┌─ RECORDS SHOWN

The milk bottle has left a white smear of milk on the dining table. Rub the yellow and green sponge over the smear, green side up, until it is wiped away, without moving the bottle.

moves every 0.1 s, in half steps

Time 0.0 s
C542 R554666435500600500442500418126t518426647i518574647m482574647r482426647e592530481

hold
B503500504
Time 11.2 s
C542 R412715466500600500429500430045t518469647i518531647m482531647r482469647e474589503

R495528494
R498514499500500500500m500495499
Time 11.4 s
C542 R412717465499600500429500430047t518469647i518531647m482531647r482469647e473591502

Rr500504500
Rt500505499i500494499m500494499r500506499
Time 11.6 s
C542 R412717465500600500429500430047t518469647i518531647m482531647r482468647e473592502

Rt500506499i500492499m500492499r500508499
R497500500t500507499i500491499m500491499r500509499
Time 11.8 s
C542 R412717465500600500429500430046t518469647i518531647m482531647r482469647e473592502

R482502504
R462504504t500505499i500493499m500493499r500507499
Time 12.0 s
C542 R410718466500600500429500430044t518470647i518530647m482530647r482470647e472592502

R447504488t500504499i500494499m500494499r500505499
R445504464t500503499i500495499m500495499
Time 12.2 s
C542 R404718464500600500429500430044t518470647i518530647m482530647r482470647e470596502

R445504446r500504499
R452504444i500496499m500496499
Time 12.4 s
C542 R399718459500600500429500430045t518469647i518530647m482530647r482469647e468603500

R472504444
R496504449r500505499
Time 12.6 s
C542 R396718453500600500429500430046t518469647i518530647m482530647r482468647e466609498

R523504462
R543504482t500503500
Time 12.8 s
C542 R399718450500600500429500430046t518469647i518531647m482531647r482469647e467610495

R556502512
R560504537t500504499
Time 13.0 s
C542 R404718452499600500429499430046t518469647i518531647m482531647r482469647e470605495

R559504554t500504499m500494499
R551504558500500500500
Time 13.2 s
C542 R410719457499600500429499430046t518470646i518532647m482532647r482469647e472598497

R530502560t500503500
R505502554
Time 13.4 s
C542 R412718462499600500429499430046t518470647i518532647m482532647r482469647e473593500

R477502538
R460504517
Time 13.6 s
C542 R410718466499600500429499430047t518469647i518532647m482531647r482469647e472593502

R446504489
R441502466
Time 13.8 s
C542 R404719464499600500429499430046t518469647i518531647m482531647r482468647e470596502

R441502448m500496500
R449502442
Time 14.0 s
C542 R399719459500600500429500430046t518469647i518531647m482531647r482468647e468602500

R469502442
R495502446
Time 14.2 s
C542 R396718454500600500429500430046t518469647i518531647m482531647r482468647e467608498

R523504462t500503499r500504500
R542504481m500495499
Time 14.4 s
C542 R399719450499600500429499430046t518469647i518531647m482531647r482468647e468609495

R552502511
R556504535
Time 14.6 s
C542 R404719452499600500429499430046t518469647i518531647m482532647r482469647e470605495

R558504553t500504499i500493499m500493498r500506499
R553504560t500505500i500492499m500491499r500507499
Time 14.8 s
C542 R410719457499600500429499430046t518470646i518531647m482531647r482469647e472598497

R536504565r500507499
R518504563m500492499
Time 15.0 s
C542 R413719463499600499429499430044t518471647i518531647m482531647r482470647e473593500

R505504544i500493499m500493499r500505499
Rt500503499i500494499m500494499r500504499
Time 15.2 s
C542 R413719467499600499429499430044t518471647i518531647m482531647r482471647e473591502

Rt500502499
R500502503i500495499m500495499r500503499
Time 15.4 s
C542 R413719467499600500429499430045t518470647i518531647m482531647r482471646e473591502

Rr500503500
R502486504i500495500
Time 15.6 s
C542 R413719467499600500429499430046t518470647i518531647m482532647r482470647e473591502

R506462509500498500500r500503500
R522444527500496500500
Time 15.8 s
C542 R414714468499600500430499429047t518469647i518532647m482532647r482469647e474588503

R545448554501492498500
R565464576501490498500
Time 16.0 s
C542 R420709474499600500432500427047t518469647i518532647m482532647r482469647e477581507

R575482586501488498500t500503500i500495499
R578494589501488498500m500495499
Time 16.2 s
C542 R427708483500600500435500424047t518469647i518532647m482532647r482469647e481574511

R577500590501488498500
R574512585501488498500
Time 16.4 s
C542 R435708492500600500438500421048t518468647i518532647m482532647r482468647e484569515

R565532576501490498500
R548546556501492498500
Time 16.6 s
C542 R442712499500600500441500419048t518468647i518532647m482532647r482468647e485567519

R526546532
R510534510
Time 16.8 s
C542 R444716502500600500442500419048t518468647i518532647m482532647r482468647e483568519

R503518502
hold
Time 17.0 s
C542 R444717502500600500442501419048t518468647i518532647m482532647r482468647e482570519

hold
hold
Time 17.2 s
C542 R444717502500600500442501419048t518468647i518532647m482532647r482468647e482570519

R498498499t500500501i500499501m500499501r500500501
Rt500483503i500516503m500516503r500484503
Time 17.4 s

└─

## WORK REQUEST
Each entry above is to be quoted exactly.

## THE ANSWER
The milk bottle has left a white smear of milk on the dining table. Rub the yellow and green sponge over the smear, green side up, until it is wiped away, without moving the bottle.

moves every 0.1 s, in half steps

Time 0.0 s
C542 R554666435500600500442500418126t518426647i518574647m482574647r482426647e592530481

hold
B503500504
Time 11.2 s
C542 R412715466500600500429500430045t518469647i518531647m482531647r482469647e474589503

R495528494
R498514499500500500500m500495499
Time 11.4 s
C542 R412717465499600500429500430047t518469647i518531647m482531647r482469647e473591502

Rr500504500
Rt500505499i500494499m500494499r500506499
Time 11.6 s
C542 R412717465500600500429500430047t518469647i518531647m482531647r482468647e473592502

Rt500506499i500492499m500492499r500508499
R497500500t500507499i500491499m500491499r500509499
Time 11.8 s
C542 R412717465500600500429500430046t518469647i518531647m482531647r482469647e473592502

R482502504
R462504504t500505499i500493499m500493499r500507499
Time 12.0 s
C542 R410718466500600500429500430044t518470647i518530647m482530647r482470647e472592502

R447504488t500504499i500494499m500494499r500505499
R445504464t500503499i500495499m500495499
Time 12.2 s
C542 R404718464500600500429500430044t518470647i518530647m482530647r482470647e470596502

R445504446r500504499
R452504444i500496499m500496499
Time 12.4 s
C542 R399718459500600500429500430045t518469647i518530647m482530647r482469647e468603500

R472504444
R496504449r500505499
Time 12.6 s
C542 R396718453500600500429500430046t518469647i518530647m482530647r482468647e466609498

R523504462
R543504482t500503500
Time 12.8 s
C542 R399718450500600500429500430046t518469647i518531647m482531647r482469647e467610495

R556502512
R560504537t500504499
Time 13.0 s
C542 R404718452499600500429499430046t518469647i518531647m482531647r482469647e470605495

R559504554t500504499m500494499
R551504558500500500500
Time 13.2 s
C542 R410719457499600500429499430046t518470646i518532647m482532647r482469647e472598497

R530502560t500503500
R505502554
Time 13.4 s
C542 R412718462499600500429499430046t518470647i518532647m482532647r482469647e473593500

R477502538
R460504517
Time 13.6 s
C542 R410718466499600500429499430047t518469647i518532647m482531647r482469647e472593502

R446504489
R441502466
Time 13.8 s
C542 R404719464499600500429499430046t518469647i518531647m482531647r482468647e470596502

R441502448m500496500
R449502442
Time 14.0 s
C542 R399719459500600500429500430046t518469647i518531647m482531647r482468647e468602500

R469502442
R495502446
Time 14.2 s
C542 R396718454500600500429500430046t518469647i518531647m482531647r482468647e467608498

R523504462t500503499r500504500
R542504481m500495499
Time 14.4 s
C542 R399719450499600500429499430046t518469647i518531647m482531647r482468647e468609495

R552502511
R556504535
Time 14.6 s
C542 R404719452499600500429499430046t518469647i518531647m482532647r482469647e470605495

R558504553t500504499i500493499m500493498r500506499
R553504560t500505500i500492499m500491499r500507499
Time 14.8 s
C542 R410719457499600500429499430046t518470646i518531647m482531647r482469647e472598497

R536504565r500507499
R518504563m500492499
Time 15.0 s
C542 R413719463499600499429499430044t518471647i518531647m482531647r482470647e473593500

R505504544i500493499m500493499r500505499
Rt500503499i500494499m500494499r500504499
Time 15.2 s
C542 R413719467499600499429499430044t518471647i518531647m482531647r482471647e473591502

Rt500502499
R500502503i500495499m500495499r500503499
Time 15.4 s
C542 R413719467499600500429499430045t518470647i518531647m482531647r482471646e473591502

Rr500503500
R502486504i500495500
Time 15.6 s
C542 R413719467499600500429499430046t518470647i518531647m482532647r482470647e473591502

R506462509500498500500r500503500
R522444527500496500500
Time 15.8 s
C542 R414714468499600500430499429047t518469647i518532647m482532647r482469647e474588503

R545448554501492498500
R565464576501490498500
Time 16.0 s
C542 R420709474499600500432500427047t518469647i518532647m482532647r482469647e477581507

R575482586501488498500t500503500i500495499
R578494589501488498500m500495499
Time 16.2 s
C542 R427708483500600500435500424047t518469647i518532647m482532647r482469647e481574511

R577500590501488498500
R574512585501488498500
Time 16.4 s
C542 R435708492500600500438500421048t518468647i518532647m482532647r482468647e484569515

R565532576501490498500
R548546556501492498500
Time 16.6 s
C542 R442712499500600500441500419048t518468647i518532647m482532647r482468647e485567519

R526546532
R510534510
Time 16.8 s
C542 R444716502500600500442500419048t518468647i518532647m482532647r482468647e483568519

R503518502
hold
Time 17.0 s
C542 R444717502500600500442501419048t518468647i518532647m482532647r482468647e482570519

hold
hold
Time 17.2 s
C542 R444717502500600500442501419048t518468647i518532647m482532647r482468647e482570519

R498498499t500500501i500499501m500499501r500500501
Rt500483503i500516503m500516503r500484503
Time 17.4 s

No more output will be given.